The execution plan shows a full scan of ordered collection table lineitem_table. This could be acceptable if there were only a few hundred documents in the purchaseorder table, but it would be unacceptable if there were thousands or millions of documents in the table.

To improve the performance of such a query, you can create an index that provides direct access to pseudocolumn NESTED_TABLE_ID, given the value of attribute Id. Unfortunately, Oracle XML DB does not allow indexes on collections to be created using XPath expressions directly. To create the index, you must understand the structure of the SQL object that is used to manage the LineItem elements. Given this information, you can create the required index using conventional object-relational SQL.

In this case, element LineItem is stored as an instance of object type lineitem_t. Element Part is stored as an instance of SQL data type part_t. XML attribute Id is mapped to object attribute part_number. Given this information, you can create a composite index on attribute part_number and pseudocolumn NESTED_TABLE_ID, as shown in Example 8-9. This index provides direct access to those purchase-order documents that have LineItem elements that reference the required part.

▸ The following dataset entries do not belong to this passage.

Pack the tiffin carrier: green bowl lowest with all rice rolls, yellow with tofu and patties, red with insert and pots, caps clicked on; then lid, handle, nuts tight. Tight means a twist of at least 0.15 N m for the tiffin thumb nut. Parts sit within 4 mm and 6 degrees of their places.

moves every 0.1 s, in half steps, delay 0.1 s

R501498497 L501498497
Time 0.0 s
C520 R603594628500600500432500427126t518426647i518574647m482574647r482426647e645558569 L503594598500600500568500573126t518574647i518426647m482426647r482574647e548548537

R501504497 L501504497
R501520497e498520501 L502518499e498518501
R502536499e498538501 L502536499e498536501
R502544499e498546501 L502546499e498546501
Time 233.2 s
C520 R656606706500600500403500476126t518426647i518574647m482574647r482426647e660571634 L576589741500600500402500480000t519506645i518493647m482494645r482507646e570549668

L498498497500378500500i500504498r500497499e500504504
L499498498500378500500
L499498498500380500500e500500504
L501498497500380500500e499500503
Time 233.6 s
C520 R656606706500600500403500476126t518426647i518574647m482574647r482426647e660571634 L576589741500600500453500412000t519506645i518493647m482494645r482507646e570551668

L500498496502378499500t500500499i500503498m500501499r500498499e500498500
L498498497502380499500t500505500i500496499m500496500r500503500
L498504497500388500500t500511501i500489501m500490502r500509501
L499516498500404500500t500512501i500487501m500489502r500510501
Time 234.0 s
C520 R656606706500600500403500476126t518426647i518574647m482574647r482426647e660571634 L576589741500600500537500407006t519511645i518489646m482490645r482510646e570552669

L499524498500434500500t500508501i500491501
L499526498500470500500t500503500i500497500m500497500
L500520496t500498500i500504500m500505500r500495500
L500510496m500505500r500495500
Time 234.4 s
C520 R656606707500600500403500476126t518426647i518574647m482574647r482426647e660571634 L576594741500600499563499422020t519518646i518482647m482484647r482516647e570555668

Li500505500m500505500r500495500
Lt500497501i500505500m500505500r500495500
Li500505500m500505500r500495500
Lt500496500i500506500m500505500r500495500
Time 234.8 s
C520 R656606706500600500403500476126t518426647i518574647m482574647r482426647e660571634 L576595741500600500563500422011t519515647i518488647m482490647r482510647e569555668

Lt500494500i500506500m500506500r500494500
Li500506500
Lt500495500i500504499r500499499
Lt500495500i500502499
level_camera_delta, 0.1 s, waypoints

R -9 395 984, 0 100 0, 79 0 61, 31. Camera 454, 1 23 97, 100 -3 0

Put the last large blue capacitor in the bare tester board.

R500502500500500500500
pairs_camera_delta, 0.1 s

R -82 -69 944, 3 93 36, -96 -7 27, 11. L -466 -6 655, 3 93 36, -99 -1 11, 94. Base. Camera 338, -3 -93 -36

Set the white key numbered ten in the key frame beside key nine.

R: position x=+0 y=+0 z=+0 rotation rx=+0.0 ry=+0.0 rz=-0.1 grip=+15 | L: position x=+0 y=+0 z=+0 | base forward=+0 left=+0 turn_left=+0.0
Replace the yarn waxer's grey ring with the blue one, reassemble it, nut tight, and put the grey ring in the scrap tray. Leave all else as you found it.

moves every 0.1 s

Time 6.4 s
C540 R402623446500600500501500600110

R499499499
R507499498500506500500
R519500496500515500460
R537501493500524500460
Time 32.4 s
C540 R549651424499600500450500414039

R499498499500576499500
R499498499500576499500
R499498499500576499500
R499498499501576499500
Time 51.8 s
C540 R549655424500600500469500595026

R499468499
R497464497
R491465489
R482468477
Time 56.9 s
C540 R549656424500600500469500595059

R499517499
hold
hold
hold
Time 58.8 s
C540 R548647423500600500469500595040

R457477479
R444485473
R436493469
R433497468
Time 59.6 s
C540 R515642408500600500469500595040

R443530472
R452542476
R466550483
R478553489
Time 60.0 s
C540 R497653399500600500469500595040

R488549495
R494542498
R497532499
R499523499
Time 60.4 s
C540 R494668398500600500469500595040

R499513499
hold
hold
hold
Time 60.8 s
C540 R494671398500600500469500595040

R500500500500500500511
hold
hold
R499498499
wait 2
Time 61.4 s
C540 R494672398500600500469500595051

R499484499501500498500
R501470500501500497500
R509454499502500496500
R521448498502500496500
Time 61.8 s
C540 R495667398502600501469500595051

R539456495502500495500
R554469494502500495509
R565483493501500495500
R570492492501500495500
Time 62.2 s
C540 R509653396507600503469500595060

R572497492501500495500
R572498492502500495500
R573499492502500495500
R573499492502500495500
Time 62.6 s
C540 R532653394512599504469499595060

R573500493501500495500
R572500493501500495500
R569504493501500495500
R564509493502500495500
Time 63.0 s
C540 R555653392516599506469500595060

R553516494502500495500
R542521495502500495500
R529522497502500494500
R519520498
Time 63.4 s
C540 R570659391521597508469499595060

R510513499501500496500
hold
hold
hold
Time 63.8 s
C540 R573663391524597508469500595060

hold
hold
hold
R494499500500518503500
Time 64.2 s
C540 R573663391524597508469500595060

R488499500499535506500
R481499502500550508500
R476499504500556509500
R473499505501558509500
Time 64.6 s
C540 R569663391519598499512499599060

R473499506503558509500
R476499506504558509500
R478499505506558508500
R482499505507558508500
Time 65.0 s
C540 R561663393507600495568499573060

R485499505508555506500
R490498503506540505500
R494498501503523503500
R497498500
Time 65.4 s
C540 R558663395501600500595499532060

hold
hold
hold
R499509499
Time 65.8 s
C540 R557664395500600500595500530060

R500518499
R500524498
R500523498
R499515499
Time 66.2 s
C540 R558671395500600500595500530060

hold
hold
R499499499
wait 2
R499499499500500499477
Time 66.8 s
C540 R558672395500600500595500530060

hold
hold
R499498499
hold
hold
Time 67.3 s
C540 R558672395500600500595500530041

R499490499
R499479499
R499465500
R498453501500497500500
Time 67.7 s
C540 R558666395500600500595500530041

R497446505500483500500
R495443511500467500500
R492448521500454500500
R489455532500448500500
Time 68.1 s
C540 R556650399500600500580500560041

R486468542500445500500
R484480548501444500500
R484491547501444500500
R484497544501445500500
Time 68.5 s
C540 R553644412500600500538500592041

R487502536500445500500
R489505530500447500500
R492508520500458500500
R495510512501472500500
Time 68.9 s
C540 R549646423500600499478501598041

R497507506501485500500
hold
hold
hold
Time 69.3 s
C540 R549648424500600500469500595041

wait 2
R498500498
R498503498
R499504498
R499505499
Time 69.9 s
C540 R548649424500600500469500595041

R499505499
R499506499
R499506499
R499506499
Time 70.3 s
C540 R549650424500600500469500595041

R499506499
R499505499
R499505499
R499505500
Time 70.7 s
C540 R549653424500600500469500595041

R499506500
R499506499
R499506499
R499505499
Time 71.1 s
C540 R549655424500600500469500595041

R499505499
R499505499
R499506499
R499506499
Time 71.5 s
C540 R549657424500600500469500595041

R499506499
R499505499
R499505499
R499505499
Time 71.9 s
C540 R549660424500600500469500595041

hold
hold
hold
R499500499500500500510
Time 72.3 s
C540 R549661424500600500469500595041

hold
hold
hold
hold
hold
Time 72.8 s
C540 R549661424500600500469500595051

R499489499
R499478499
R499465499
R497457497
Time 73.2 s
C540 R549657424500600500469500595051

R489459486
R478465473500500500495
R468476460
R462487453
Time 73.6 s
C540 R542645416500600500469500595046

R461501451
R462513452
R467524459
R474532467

Example 8-9 Creating an Index for Direct Access to an Ordered Collection Table

CREATE INDEX lineitem_part_index ON lineitem_table l (l.part.part_number, l.NESTED_TABLE_ID);

Guideline: Use XMLOptimizationCheck to determine why a query is not rewritten

If a query has not been optimized, you can use system variable XMLOptimizationCheck to try to determine why.

Footnote Legend

Footnote 1: This example uses sample database schema OE and its table purchaseorder. The XML schema for this table is annotated with attribute SQLName to specify SQL object attribute names such as REQUESTOR — see Example 3-10. Without such annotations, this example would use p."XMLDATA"."Requestor", not p."XMLDATA".".REQUESTOR".